Тоже хороший человек, подумала Ксения, не приведи, конечно, господь, такого брата. Камбоджийский череп, охренеть.
Оля вернулась с кухни, лед в большой ступке, нарезанный французский сыр, карбонад, ломтики помидора. Странно, у себя дома Оля никогда не сервировала стол таким образом, просто резала от куска, а то и ломала руками. Ксения смотрела на ухоженные руки Влада, думала, интересно, а он тоже два раза в неделю ходит к маникюрше Лизе, чтобы она делала ванночки, обреза ла кожицу по краям лунки, полировала и понемногу превращала его ногти в маленькие произведения искусства, точь-в-точь похожие на ногти его сестры? Вполуха Ксения слушает, что Владу предложили поставить спектакль в одном очень модном театре, но совершенно нет хороших пьес, ну совершенно. Так что, видимо, придется написать самому, и вот поэтому он и пригласил Ксению в гости – Ксению, блин, а не Ксению и Олю, вот ведь урод! – поговорить с ней о ее работе. То есть даже, собственно, не о работе, а о спецпроекте, который она делает.
– Да, – говорит Ксения, – я знаю, Оля мне говорила, конечно. Что вас интересует?
Постепенно в ее голосе просыпаются ледяные нотки, предвестники гнева. Спецпроект, который она делает! Который они делают! Она оглядывается на Олю – та сидит неподвижно в кресле, чуть мерцает браслет на запястье, черные глаза еще глубже, чем обычно.

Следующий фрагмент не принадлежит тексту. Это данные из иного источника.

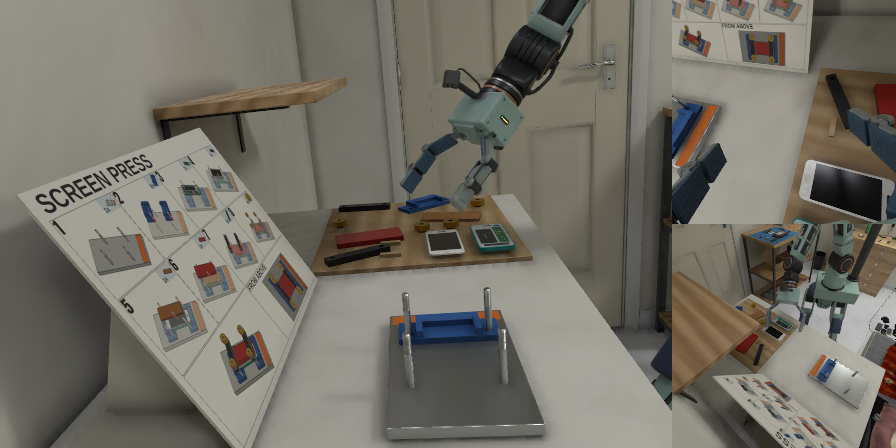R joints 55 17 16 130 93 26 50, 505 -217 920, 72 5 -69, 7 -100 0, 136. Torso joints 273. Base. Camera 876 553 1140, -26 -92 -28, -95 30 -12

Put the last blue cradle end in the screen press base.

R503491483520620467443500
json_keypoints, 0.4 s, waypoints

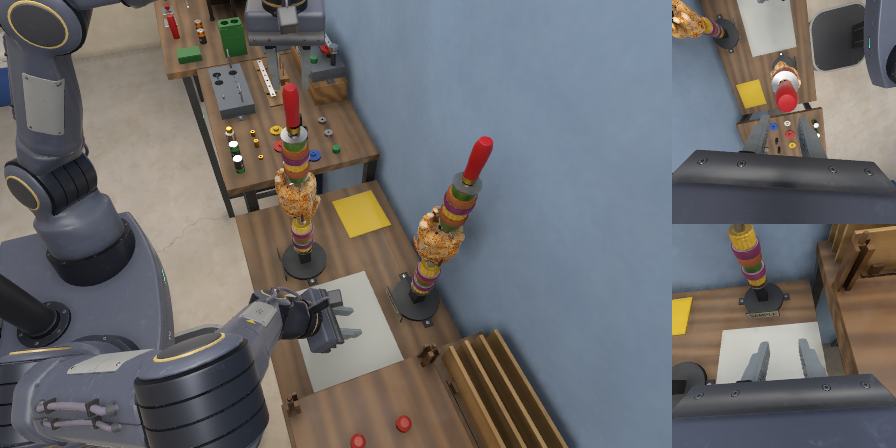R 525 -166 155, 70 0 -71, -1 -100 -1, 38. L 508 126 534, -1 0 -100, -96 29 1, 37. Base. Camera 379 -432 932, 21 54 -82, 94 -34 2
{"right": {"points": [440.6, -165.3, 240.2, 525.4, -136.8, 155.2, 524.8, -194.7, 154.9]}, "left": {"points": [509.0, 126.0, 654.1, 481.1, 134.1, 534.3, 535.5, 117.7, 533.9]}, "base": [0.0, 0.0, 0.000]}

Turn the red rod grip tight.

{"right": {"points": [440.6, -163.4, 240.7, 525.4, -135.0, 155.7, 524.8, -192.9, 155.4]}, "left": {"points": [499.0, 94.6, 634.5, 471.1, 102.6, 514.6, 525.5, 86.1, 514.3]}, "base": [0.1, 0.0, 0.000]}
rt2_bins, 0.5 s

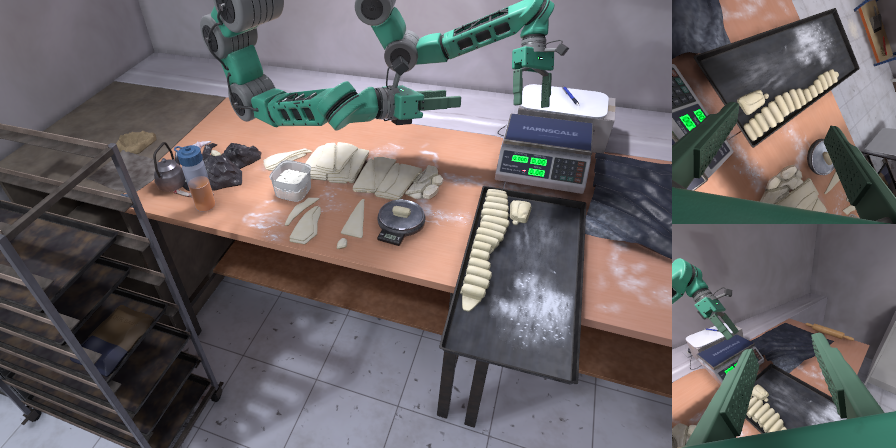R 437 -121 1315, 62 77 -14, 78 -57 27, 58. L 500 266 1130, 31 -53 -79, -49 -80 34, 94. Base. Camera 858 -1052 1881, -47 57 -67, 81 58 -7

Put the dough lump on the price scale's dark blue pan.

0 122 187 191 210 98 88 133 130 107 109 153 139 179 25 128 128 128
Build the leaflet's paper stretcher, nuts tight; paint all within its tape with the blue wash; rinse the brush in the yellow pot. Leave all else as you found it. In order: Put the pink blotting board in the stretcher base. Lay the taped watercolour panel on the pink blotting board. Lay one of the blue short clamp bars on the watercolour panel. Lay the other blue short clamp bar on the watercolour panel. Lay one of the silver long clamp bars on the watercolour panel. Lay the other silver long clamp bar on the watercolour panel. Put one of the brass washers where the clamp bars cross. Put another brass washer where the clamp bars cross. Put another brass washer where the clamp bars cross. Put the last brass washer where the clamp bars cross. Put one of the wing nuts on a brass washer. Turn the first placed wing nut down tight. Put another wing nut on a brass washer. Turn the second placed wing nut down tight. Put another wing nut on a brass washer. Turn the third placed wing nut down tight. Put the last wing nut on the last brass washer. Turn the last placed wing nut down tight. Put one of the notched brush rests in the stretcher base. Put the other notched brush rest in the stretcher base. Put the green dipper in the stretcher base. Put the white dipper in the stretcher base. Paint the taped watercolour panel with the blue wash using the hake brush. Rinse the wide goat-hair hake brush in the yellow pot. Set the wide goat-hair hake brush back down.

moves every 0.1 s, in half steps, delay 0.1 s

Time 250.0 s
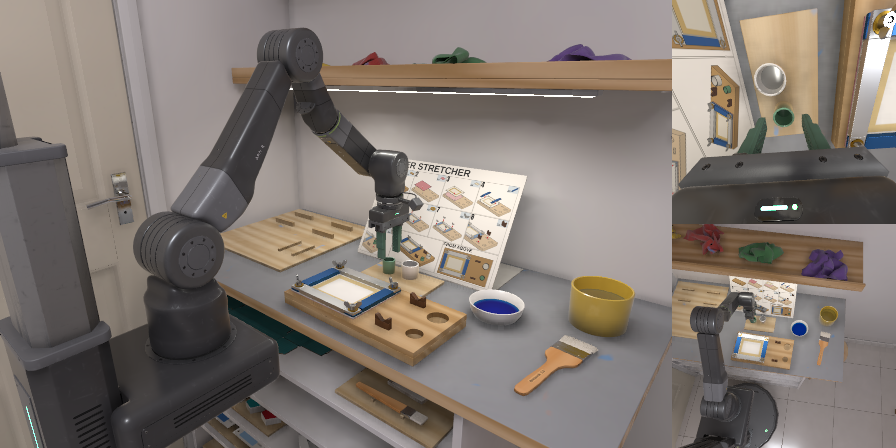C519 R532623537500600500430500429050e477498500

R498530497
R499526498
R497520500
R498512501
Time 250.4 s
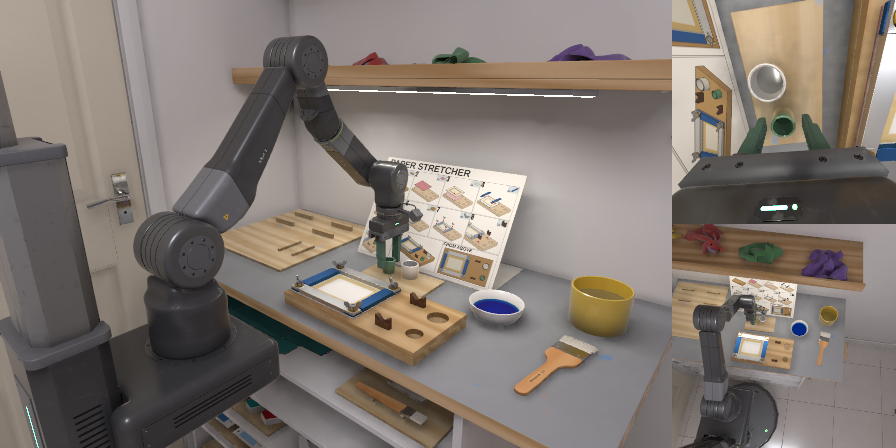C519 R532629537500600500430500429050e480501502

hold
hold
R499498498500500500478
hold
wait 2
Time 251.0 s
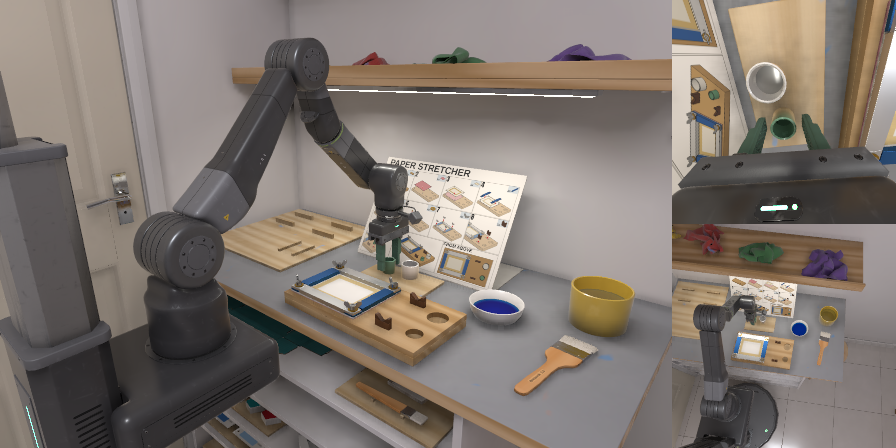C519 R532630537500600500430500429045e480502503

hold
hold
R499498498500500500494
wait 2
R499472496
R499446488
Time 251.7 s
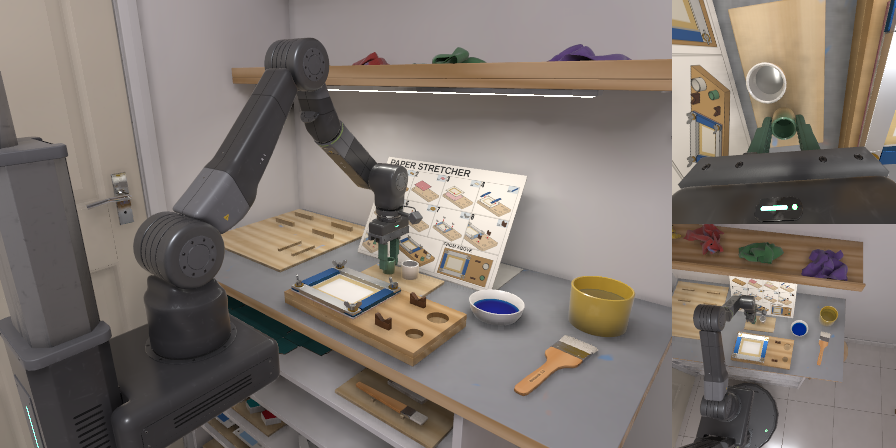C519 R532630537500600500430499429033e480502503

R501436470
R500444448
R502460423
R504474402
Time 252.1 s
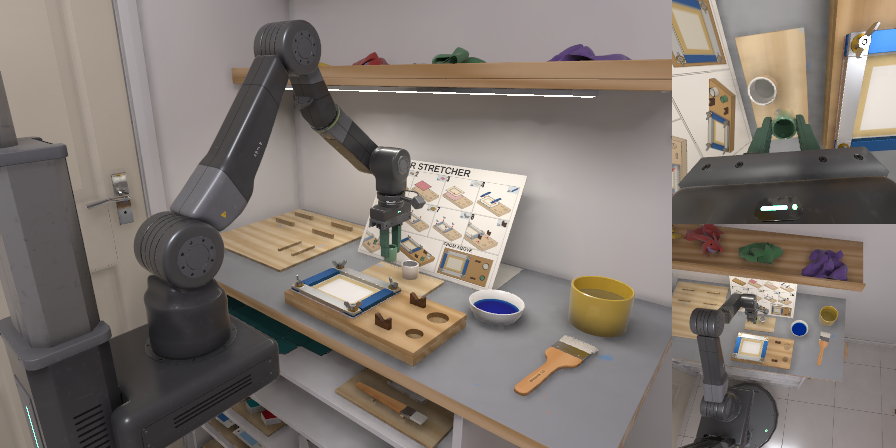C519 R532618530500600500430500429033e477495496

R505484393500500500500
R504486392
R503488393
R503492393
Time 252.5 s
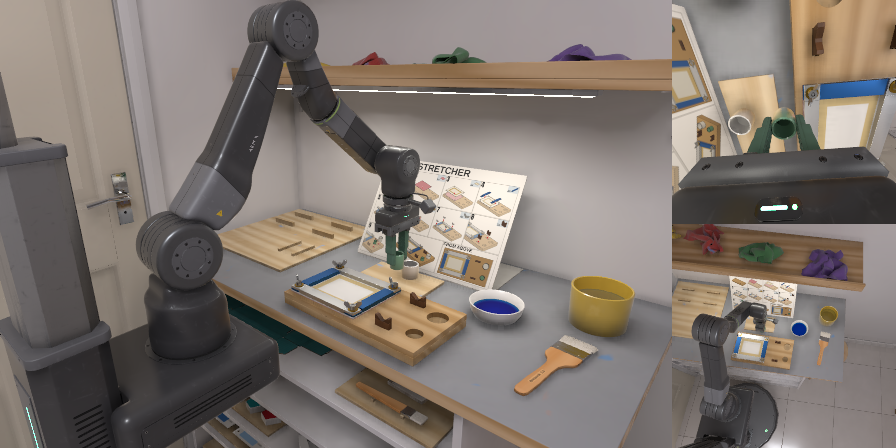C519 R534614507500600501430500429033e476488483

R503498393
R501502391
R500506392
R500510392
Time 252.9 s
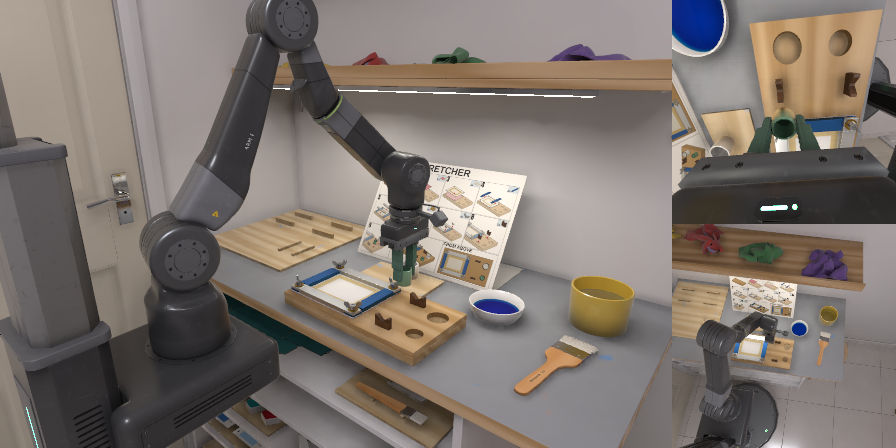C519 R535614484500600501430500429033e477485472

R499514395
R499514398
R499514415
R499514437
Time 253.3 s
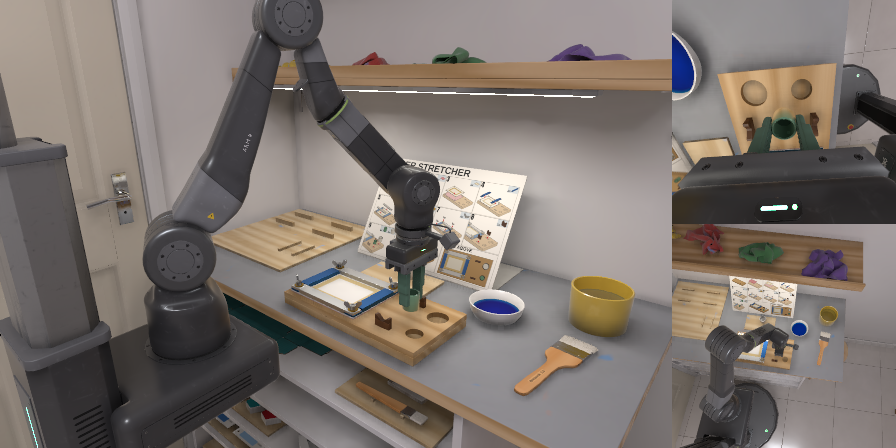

– Я уверен, – объясняет тем временем Влад, – что этот убийца – из наших, что он – гей. Очень много серийных убийц – гомосексуалы, вы наверняка знаете как специалистка. Джон Уэйн Гэйси-младший убил свыше тридцати подростков, Джеффри Дамер просверливал дыры в головах своих любовников и заливал туда кислоту, Джозеф Кэллинджер убил даже собственного сына, а вот подмосковный Удав-Фишер признавался, что не стал заводить семью: он боялся, что, если будет сын, – убьет и его. Но все равно в своем бетонном подвале он убил одиннадцать мальчиков, причем иногда убивал одних на глазах других, объяснял и показывал. А один из первых русских серийников, Анатолий Сливко? Легендарный пионервожатый, пытавший более тридцати мальчиков и убивший восьмерых – якобы в рамках «эксперимента на выживание». Он ведь тоже был из наших! А совсем недавно Игорь Иртышев убил в Питере восьмерых мальчиков, перед этим их изнасиловав. Последней жертве он руками разорвал анус и вырвал кишки.
Она смотрит на ухоженные руки Влада, так похожие на руки его сестры: пальцы мелко дрожат. Ксения никогда не видела, чтобы у Оли дрожали пальцы, но сама хорошо знает эту дрожь, дрожь возбуждения. Она опускает глаза на свои руки: обкусанные пальцы неподвижно лежат на ручке кресла.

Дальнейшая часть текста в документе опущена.